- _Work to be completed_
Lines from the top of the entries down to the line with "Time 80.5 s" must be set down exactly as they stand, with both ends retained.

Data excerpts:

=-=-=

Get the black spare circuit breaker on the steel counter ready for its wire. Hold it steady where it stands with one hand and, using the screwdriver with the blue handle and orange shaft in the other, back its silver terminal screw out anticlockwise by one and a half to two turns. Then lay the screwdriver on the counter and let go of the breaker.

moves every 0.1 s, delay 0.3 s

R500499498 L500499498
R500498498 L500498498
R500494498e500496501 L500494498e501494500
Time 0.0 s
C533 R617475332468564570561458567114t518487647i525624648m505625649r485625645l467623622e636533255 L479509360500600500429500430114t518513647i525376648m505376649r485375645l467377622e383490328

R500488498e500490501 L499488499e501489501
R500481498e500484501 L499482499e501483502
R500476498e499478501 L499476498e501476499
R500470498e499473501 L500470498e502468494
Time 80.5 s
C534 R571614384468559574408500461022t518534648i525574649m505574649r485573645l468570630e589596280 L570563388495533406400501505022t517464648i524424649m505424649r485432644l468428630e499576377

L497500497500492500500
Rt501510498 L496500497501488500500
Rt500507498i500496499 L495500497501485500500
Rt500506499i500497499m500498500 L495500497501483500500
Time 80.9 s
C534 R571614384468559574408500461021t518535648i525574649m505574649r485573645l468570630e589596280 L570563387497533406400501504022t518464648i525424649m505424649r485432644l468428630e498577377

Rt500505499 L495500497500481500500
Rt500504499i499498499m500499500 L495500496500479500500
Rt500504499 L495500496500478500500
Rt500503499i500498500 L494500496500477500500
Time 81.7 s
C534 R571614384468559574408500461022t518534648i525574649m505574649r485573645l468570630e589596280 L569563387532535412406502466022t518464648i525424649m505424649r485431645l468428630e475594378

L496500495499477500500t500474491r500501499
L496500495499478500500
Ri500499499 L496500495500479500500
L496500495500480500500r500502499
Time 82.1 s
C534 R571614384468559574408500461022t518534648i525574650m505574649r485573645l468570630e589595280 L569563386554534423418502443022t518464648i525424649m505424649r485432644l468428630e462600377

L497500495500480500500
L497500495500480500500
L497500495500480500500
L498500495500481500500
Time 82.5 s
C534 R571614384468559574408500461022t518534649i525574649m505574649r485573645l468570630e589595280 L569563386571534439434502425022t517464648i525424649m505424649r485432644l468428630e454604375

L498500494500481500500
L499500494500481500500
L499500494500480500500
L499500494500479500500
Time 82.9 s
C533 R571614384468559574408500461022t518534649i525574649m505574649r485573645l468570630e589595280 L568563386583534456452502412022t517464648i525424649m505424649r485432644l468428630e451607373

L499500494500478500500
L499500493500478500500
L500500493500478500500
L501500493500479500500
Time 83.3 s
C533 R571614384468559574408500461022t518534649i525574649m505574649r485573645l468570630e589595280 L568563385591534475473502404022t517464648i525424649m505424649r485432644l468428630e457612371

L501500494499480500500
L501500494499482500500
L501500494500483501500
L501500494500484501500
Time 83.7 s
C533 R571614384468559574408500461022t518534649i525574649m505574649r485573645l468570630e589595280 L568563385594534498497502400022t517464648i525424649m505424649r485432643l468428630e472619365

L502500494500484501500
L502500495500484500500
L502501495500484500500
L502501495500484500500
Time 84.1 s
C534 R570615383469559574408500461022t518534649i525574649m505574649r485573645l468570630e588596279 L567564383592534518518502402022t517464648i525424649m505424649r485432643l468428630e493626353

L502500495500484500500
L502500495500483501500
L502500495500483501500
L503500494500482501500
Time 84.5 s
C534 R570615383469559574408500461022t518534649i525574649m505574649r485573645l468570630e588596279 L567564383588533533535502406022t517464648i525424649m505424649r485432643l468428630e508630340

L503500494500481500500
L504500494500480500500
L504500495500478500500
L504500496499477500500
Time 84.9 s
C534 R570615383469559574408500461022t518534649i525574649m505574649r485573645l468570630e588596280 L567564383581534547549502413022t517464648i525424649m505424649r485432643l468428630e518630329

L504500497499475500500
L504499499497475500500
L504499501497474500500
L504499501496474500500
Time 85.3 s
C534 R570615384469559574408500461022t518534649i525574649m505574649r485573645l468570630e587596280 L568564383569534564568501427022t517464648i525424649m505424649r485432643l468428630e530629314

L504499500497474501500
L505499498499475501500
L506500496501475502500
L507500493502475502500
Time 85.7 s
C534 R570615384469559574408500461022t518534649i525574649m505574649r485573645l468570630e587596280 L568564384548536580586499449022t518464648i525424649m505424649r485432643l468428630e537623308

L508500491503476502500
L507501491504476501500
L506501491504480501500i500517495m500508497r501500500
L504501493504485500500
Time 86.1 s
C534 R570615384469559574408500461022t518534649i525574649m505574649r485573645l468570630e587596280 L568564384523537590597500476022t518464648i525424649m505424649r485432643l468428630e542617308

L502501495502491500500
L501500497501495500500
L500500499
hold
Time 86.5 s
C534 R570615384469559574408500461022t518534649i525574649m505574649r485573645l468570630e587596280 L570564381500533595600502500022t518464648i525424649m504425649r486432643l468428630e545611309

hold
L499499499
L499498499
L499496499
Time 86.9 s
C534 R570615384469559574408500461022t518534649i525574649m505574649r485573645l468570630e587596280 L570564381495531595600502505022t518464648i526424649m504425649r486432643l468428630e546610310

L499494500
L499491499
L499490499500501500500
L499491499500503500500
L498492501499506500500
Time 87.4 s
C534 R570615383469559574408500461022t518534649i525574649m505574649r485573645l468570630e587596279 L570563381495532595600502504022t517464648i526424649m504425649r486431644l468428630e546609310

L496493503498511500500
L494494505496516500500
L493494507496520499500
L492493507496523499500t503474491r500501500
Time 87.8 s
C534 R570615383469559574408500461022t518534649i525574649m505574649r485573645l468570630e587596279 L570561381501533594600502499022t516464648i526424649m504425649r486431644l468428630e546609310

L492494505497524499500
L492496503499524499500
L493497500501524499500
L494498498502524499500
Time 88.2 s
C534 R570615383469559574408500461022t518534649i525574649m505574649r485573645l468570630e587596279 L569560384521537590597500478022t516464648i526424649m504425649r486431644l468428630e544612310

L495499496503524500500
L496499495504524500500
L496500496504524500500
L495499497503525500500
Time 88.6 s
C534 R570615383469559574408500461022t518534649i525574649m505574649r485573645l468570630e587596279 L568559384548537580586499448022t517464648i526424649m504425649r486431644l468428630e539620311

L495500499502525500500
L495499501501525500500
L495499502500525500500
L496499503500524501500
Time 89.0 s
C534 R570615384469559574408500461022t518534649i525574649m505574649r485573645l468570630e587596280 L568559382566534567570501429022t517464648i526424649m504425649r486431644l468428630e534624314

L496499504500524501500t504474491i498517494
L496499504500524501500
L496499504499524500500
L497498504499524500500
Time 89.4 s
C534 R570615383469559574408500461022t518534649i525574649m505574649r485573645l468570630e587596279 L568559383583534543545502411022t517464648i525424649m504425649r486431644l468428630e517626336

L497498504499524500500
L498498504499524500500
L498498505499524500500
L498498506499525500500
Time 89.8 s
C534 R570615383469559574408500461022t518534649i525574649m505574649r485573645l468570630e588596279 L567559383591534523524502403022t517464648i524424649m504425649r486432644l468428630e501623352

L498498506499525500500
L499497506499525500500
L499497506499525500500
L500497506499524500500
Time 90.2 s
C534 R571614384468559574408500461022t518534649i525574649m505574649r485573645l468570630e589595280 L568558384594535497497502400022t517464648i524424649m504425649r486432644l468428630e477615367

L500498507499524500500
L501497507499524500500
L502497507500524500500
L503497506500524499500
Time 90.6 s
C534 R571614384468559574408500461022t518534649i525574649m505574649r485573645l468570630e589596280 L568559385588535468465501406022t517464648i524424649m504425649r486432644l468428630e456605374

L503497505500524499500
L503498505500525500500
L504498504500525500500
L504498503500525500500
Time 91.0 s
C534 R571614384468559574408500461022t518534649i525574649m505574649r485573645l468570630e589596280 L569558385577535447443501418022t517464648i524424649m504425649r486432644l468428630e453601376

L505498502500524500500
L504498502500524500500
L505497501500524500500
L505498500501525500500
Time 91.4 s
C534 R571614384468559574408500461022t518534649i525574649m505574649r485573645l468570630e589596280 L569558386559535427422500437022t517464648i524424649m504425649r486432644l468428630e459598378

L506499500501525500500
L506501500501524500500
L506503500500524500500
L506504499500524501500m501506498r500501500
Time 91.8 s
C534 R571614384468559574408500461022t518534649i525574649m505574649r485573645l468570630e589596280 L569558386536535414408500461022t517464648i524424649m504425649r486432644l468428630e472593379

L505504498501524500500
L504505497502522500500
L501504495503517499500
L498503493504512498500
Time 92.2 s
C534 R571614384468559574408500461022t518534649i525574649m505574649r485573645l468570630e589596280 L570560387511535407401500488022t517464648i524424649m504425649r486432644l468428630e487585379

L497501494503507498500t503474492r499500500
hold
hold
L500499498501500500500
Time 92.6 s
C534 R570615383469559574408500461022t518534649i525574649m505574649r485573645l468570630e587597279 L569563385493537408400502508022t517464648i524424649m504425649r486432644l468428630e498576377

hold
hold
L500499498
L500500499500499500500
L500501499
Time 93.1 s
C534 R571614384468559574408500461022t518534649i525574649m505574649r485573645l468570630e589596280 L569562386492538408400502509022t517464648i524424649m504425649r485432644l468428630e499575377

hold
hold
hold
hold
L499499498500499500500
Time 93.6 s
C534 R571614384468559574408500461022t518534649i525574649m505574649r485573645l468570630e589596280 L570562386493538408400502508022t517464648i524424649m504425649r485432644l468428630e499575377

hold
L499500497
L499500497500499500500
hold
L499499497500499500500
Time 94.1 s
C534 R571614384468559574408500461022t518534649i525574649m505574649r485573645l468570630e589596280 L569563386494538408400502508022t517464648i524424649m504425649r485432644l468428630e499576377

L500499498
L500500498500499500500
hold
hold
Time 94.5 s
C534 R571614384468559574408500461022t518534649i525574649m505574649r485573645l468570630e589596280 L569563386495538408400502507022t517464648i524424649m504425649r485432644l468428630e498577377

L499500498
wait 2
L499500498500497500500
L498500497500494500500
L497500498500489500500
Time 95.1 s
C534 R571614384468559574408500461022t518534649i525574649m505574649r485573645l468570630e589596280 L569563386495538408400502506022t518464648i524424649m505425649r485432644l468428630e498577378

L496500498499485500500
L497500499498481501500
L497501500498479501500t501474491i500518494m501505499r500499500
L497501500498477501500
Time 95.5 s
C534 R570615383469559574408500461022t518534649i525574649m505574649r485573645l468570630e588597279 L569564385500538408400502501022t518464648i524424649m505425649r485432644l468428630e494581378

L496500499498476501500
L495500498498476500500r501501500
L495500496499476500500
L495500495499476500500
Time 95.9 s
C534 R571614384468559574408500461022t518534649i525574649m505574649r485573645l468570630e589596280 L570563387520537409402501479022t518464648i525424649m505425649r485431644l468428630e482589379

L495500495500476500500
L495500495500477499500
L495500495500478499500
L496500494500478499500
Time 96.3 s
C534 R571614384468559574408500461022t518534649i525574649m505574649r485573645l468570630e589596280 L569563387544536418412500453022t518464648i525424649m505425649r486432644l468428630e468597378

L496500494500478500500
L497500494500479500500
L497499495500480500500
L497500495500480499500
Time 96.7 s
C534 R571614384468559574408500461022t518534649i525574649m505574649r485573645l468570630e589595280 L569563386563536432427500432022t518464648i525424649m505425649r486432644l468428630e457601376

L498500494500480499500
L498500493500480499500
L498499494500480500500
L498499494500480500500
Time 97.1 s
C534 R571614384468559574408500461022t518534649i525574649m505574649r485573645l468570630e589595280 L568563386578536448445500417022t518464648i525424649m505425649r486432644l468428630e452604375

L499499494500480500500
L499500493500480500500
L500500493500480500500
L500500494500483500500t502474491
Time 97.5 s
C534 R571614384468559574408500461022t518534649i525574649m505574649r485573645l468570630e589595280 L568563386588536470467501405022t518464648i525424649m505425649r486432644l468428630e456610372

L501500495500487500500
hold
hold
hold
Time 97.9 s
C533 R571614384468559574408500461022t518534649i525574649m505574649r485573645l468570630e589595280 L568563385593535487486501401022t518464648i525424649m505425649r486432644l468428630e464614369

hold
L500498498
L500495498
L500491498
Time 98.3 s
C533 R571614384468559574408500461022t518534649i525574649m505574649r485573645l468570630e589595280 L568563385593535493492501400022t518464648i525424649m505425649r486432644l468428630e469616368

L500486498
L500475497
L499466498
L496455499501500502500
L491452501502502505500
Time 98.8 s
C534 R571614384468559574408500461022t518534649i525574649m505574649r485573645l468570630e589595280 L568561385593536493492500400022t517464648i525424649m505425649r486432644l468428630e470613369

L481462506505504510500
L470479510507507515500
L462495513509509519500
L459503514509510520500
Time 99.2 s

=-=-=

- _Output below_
Get the black spare circuit breaker on the steel counter ready for its wire. Hold it steady where it stands with one hand and, using the screwdriver with the blue handle and orange shaft in the other, back its silver terminal screw out anticlockwise by one and a half to two turns. Then lay the screwdriver on the counter and let go of the breaker.

moves every 0.1 s, delay 0.3 s

R500499498 L500499498
R500498498 L500498498
R500494498e500496501 L500494498e501494500
Time 0.0 s
C533 R617475332468564570561458567114t518487647i525624648m505625649r485625645l467623622e636533255 L479509360500600500429500430114t518513647i525376648m505376649r485375645l467377622e383490328

R500488498e500490501 L499488499e501489501
R500481498e500484501 L499482499e501483502
R500476498e499478501 L499476498e501476499
R500470498e499473501 L500470498e502468494
Time 80.5 s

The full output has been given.